Kids do Wildlife Games program in Centennial Park in the morning. They had great fun learning about animals and birds while running around the park and forest playing games and making nature crafts. I was supposed to meet a friend of a friend either there or for lunch with her three children, but it was a comedy of errors meeting up with delayed emails and confusion about where everything was on both our parts. So we’ll reschedule for Monday.

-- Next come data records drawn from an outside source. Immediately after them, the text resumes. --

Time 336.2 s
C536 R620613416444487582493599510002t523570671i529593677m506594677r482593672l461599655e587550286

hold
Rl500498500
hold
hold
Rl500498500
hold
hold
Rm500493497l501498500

Meanwhile, we wandered around, fed some geese, petted some dogs, and made our way to the main restaurant of the park. Minimalist and chic with a cheerful park view, it was populated by a handful of tourists, and hoards of mothers and their young children. I walked in and thought I’d stumbled into a La Leche League conference – strollers clogging the aisles, boobs and nursing babies everywhere, naked cherubs getting changed, and tots from brand new to a year or so getting fed, bottled and bounced. I hate to admit my first reaction was bred of my uptight American upbringing where you just don’t show your bodily functions in public, and it made me a little uncomfortable. But outside of my hasty puritan reaction, I acknowledge that this is really how things probably ought to be, and I was a little jealous I didn’t have this place to come to when I was nursing my own babies, and had this community of easy going moms to hang with. It also made me long for a little nugget to nurse, bounce and feed again; ah, how idyllic it looks from afar!

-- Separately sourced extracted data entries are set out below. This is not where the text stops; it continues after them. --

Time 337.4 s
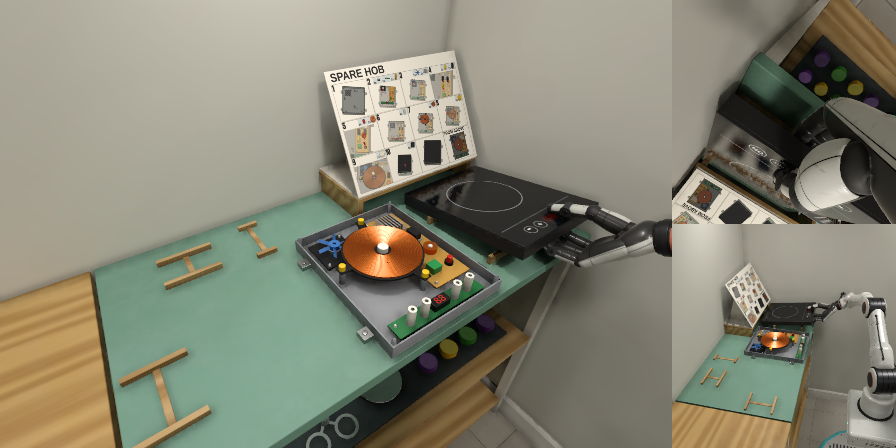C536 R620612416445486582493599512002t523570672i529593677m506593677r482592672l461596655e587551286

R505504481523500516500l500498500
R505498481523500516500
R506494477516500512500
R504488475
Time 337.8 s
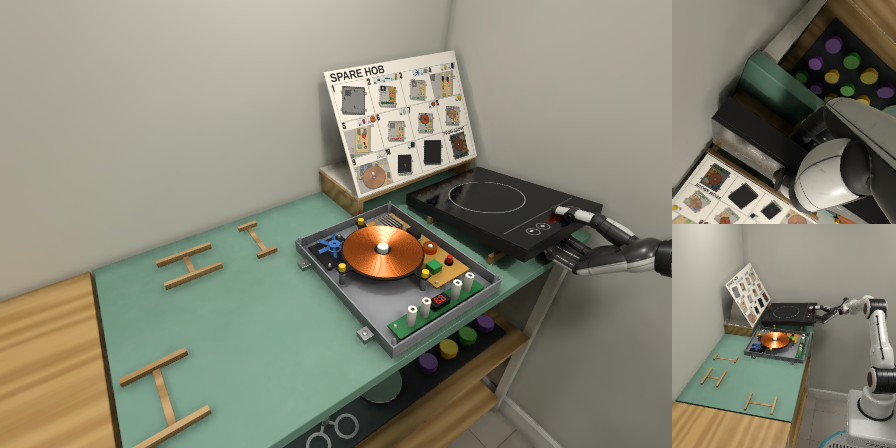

We got a table and had a lovely lunch. After a while I noticed something remarkable: despite the large numbers of babies in the room, there was no crying. In general if there are even two babies at a restaurant, it’s likely that at least one of them will be crying. But here, in Baby Utopia, if one of them starts to fuss, they just throw a boob in their mouth, and voilà! Silence once again. It was not a bad system.
Giant babies have their own restrooms in Australia! |
In any case, afterward we headed out to the neighboring playground to eat the cupcakes we’d chosen from their bakery and play. The playground was expertly designed – with low but fun toys placed on mulch or sand (unlike so many playgrounds in the States that look like they were designed by emergency room doctors trying to get more business). It allowed me to overrule my helicopter instincts and follow the lead of the other moms there, who were sitting on benches on the periphery, relaxing.